In the past few weeks I’ve been trying to write something more business-oriented.
It seems to be an especially timely topic considering the critical point our markets are at (along with the global economy in general). It’s also one of my favourite topics, but one that I drift away from occasionally: too much of the same thing gets repeated so many times that it can seem like a total waste of energy.
But given the depth of influence that commercial enterprise has on our lives, I believe that it’s impossible to consider ourselves well informed and engaged if we aren’t conversant in it. So I make a point of always coming back to business in my work. I hope you can make the same effort…
Anyways, by chance tonight I found myself looking at McGill business professor Henry Mintzberg’s web site, where I found the right inspiration to write something business related.
Mintzberg is one of the most respected and controversial (and one of my personal favourite) thinkers on the discipline of management. He is perhaps most noted for his criticism of both strategic planning and business education.

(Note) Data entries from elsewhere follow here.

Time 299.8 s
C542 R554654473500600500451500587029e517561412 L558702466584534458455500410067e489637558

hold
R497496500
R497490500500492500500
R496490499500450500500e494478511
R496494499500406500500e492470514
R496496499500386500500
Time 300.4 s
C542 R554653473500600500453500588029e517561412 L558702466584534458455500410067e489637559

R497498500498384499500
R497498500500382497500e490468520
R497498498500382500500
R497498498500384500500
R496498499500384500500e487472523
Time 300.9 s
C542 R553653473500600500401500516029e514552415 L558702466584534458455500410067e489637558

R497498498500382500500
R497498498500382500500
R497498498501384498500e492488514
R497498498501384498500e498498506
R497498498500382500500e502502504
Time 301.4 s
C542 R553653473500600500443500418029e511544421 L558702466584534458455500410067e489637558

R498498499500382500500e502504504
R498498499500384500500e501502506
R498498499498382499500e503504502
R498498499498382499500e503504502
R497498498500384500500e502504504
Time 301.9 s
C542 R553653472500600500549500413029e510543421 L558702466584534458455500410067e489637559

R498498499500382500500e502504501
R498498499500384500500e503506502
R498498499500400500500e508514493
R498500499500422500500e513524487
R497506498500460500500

This is what I found on Mintzberg’s site that inspired me: How Productivity Killed American Enterprise. It’s important to note the distinction between “enterprises” (as in corporations) and “enterprise” (as in innovation, creativity, concern, engagement, industriousness, aspiration, etc.).
Mintzberg’s general thesis is that the analyst-driven race to maximize short-term Shareholder Value, as measured in exclusively quantitative terms of productivity and efficiency, is choking out the people-fuelled engine of real, long-term, sustainable growth.
This isn’t an idealistic young person complaining about “the system”; this is one of the people best situated to understand and manipulate that “system.”
Another such person who would agree is Roger Martin, dean of U of T’s Rotman School of Management.
At first glance at his resume we might assume Martin could be a kind of conventional-thinking anti-Mintzberg: he’s the top administrator at a big MBA-granting business school, formerly a high executive at the kind of consulting group that goes around trying to quantify everything, and one of his mentor-advisers at Harvard was Michael Porter (who literally wrote the book on competitive strategy — the kind of approach that is criticized by Mintzberg).
But in a Business Week article from last year, Martin claims that scientific management is past its peak.
Martin’s argument is that customers and employees alike are “revolted” by things like CRM and TQM, and an over-reliance on quantitative analysis in general:
“While executives think they are doing the right thing by managing the numbers for the sole purpose of ‘maximizing shareholder value,’ they are perplexed that employees don’t find that to be a particularly inspiring reason for coming to work each day, and customers find the thought rather revolting.”
Martin talks about “the pendulum swinging” back to more qualitative and human ways of doing business; but I think the pendulum metaphor is misleading: we shouldn’t think in terms of back-and-forth, we should be talking about the proper mix.
The proper balance is to make sure that qualitative human factors are always the engine for growth, while we use objective measurements and structures to help steer.
Perhaps Jack Welch is the best example of this style: get all the information you can — or at least as much as you can manage — but when it comes time to really talk about what to do (and really do what you talk about), close the binders and go straight from the gut… just as long as you are always ready to go back to the data and regularly evaluate your assumptions and test your performance.
Here I’m going to cite two more of my favourite business thinkers: Bob Sutton and Jeffrey Pfeffer. I wish I had more time to write about their work now, but it’s getting late. Besides you should read their books yourself: Hard Facts, Dangerous Half-Truths and Total Nonsense is the best business book of the past few years.
Objective measurements are important to show us how our actions, ideas, and interactions perform; without such instruments and metrics, organizations (and society in general) would not be able to function: they would be undone by subjective excesses and biases. But if objective measurements become the sole reason for doing something (i.e. going on acquisition sprees, laying off workers, or introducing convoluted financing schemes and instruments for the sole purpose of pleasing analysts to maintain stock price gains) then problems begin.
We can use them as instruments, but we’ve got to make sure those controls don’t get beyond our control — as I’m afraid may have happened with the complex mix of sophisticated investment instruments that has evolved in the past few years, leading us to the present turmoil (and towards…?).
Take a look at Mintzberg’s article. He wrote it in 2006, but it’s about 2008 (in a rhetorical and ironic way). His case makes a lot more sense in light of what’s been happening in the world’s markets and economies.